En efecto, en cada punto de su rico itinerario, Karl empleó una miríada de referencias indumentarias de todas las épocas –poseía un conocimiento enciclopédico y una memoria sorprendente– para traducirlas al espíritu y al lenguaje visual del momento, incorporando hallazgos de estilo propios, sutiles a veces, obvios otras, y con frecuencia impregnados de humor.
Así, durante siete décadas, Karl Lagerfeld no sólo mantuvo una presencia constante y una influencia creciente sobre los asuntos del vestido sino que también estableció el modus operandi, la hoja de ruta para la industria global actual, que en su crecimiento exponencial recurre a todos los pasados de los que pueda echar mano.
Pero Karl, en cambio, aún en el ápice de su frenesí de trabajo, con 14 colecciones anuales para presentar, se manejaba con discernimiento, dentro del marco de sus predilecciones, entre las que se contaban el arte y la literatura del siglo XVIII, para él, y con razón, un ejemplo de modernidad, el neoclasicismo, la excentricidad informada y el cine –en blanco y negro y en particular el mudo. Fragmentos dispares de esos gustos decididos se hacían ver invariablemente en todas sus colecciones, entre toques pop y, como principio de construcción, la aplicación de elementos imprevistos, y hasta irrespetuosos, a un repertorio de formas clásicas con las que se tuteaba.

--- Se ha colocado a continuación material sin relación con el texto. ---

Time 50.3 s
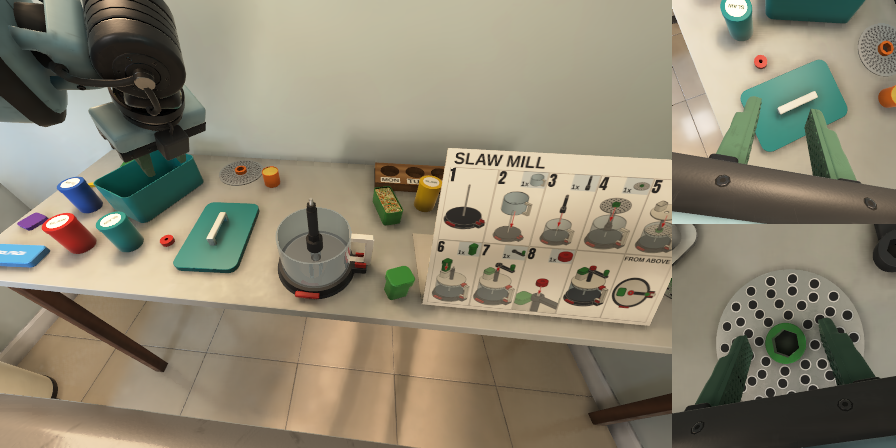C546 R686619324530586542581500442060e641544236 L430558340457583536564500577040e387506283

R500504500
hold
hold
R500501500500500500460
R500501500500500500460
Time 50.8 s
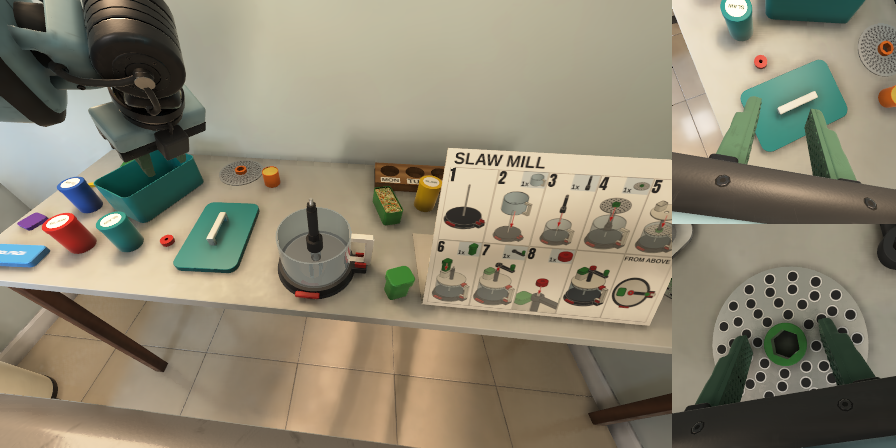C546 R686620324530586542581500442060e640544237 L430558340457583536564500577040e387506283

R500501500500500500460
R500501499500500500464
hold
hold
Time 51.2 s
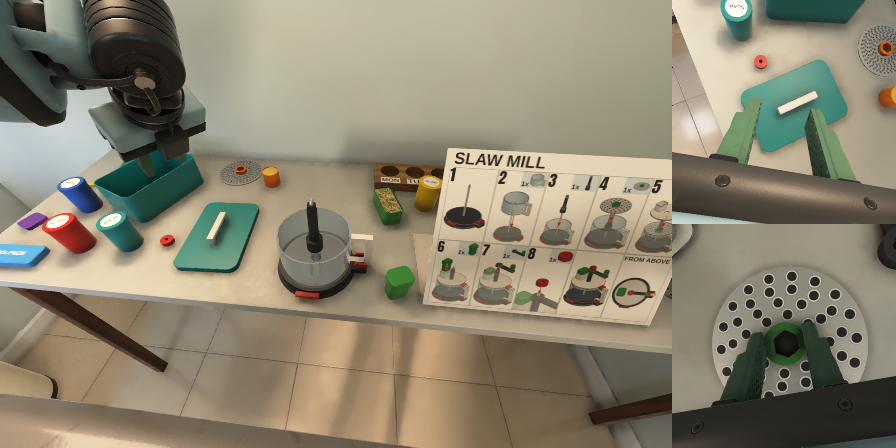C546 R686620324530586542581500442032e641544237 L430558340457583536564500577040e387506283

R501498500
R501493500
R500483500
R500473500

Era un hombre de cultura que, como se debe, decía que lo suyo era sólo una curiosidad insaciable. Lector voraz, en cuatro idiomas, nunca dejó de sorprenderme con sus admiraciones literarias, que incluían a poetas filósofos (y argentinos) como Antonio Porchia y Roberto Juarroz.
Hablar con Karl, de todo y de nada, en charlas amplias, ligeras, que a veces obligaban a consultar algún libro para precisar algún dato, puntuadas de risas y siempre estimuladas por lo nuevo que a cada instante soplaba en el aire, ha sido uno de los privilegios y placeres de mi vida, y transformar, en alguna ocasión, esas charlas en entrevistas para Vogue fue una fiesta.
Una gran distancia separaba al Karl amigo (copain era el término coloquial francés que él prefería) del personaje público, con sus gafas, su coleta nívea y sus cuellos almidonados, que él llamaba la marioneta.
Al copain no me queda sino despedirlo con la nostalgia que a él no le gustaba. Sobre el autor de modas será otra fiesta seguir escribiendo.